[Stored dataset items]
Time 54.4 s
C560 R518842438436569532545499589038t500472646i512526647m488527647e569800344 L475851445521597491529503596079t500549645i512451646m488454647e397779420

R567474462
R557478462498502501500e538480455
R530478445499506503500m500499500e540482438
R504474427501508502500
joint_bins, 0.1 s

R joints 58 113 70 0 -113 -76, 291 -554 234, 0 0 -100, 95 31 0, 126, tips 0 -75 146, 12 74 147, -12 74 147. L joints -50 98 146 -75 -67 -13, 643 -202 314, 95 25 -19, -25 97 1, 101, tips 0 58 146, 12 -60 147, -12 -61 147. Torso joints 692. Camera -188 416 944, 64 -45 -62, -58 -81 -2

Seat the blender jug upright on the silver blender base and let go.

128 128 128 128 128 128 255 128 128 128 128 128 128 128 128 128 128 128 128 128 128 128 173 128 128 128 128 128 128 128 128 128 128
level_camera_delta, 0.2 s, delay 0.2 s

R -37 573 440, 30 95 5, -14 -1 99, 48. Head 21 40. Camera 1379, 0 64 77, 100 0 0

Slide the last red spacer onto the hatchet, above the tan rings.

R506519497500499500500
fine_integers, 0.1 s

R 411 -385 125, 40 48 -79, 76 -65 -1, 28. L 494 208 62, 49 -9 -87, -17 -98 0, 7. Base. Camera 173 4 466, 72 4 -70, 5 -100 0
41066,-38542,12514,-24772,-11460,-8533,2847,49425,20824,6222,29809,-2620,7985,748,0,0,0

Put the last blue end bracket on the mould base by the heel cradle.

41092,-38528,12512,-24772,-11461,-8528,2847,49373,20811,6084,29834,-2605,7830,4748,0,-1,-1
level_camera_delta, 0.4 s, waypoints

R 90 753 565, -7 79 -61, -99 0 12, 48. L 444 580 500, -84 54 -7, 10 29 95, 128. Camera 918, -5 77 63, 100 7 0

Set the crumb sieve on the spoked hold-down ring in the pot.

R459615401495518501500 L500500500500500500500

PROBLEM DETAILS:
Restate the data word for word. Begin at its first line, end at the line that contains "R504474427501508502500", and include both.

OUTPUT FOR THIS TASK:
Time 54.4 s
C560 R518842438436569532545499589038t500472646i512526647m488527647e569800344 L475851445521597491529503596079t500549645i512451646m488454647e397779420

R567474462
R557478462498502501500e538480455
R530478445499506503500m500499500e540482438
R504474427501508502500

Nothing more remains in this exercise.